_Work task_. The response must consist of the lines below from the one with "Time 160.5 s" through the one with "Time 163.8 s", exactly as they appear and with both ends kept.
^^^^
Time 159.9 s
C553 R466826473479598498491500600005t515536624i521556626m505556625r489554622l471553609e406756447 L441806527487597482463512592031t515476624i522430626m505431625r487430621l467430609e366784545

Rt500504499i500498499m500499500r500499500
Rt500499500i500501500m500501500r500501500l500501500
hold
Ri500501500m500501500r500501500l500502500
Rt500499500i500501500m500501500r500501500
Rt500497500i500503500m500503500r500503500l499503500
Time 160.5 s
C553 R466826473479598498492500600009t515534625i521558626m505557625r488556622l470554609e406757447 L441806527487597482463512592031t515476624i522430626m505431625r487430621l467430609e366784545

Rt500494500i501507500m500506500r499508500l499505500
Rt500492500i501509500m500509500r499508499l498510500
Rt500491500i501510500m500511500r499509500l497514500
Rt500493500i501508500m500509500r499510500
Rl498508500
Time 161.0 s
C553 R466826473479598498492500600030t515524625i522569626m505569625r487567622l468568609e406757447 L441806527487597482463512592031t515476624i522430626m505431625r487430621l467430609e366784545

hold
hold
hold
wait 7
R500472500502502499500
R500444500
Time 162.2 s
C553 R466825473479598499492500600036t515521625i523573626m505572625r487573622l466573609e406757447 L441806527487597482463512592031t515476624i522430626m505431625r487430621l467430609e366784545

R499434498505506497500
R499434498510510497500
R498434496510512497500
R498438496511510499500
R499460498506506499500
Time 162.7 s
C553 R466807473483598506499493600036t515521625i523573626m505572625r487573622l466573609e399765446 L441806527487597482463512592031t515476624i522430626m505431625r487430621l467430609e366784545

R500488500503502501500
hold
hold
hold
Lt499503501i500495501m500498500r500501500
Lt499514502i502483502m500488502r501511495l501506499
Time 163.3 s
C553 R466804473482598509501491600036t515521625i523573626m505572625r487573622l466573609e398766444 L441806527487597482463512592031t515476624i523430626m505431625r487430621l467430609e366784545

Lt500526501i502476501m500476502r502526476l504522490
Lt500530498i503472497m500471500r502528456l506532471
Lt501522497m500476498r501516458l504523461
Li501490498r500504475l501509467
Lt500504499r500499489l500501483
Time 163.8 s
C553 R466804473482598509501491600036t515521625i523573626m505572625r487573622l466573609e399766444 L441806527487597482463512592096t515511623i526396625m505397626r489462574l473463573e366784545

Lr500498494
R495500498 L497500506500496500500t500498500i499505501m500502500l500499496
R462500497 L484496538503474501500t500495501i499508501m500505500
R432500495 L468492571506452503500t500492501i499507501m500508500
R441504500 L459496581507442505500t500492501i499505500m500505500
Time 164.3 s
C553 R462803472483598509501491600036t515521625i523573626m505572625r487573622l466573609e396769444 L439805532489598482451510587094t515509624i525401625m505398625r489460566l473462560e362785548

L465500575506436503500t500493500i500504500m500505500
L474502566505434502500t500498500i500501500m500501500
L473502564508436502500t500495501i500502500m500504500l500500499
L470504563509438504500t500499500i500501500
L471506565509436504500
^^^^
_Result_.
Time 160.5 s
C553 R466826473479598498492500600009t515534625i521558626m505557625r488556622l470554609e406757447 L441806527487597482463512592031t515476624i522430626m505431625r487430621l467430609e366784545

Rt500494500i501507500m500506500r499508500l499505500
Rt500492500i501509500m500509500r499508499l498510500
Rt500491500i501510500m500511500r499509500l497514500
Rt500493500i501508500m500509500r499510500
Rl498508500
Time 161.0 s
C553 R466826473479598498492500600030t515524625i522569626m505569625r487567622l468568609e406757447 L441806527487597482463512592031t515476624i522430626m505431625r487430621l467430609e366784545

hold
hold
hold
wait 7
R500472500502502499500
R500444500
Time 162.2 s
C553 R466825473479598499492500600036t515521625i523573626m505572625r487573622l466573609e406757447 L441806527487597482463512592031t515476624i522430626m505431625r487430621l467430609e366784545

R499434498505506497500
R499434498510510497500
R498434496510512497500
R498438496511510499500
R499460498506506499500
Time 162.7 s
C553 R466807473483598506499493600036t515521625i523573626m505572625r487573622l466573609e399765446 L441806527487597482463512592031t515476624i522430626m505431625r487430621l467430609e366784545

R500488500503502501500
hold
hold
hold
Lt499503501i500495501m500498500r500501500
Lt499514502i502483502m500488502r501511495l501506499
Time 163.3 s
C553 R466804473482598509501491600036t515521625i523573626m505572625r487573622l466573609e398766444 L441806527487597482463512592031t515476624i523430626m505431625r487430621l467430609e366784545

Lt500526501i502476501m500476502r502526476l504522490
Lt500530498i503472497m500471500r502528456l506532471
Lt501522497m500476498r501516458l504523461
Li501490498r500504475l501509467
Lt500504499r500499489l500501483
Time 163.8 s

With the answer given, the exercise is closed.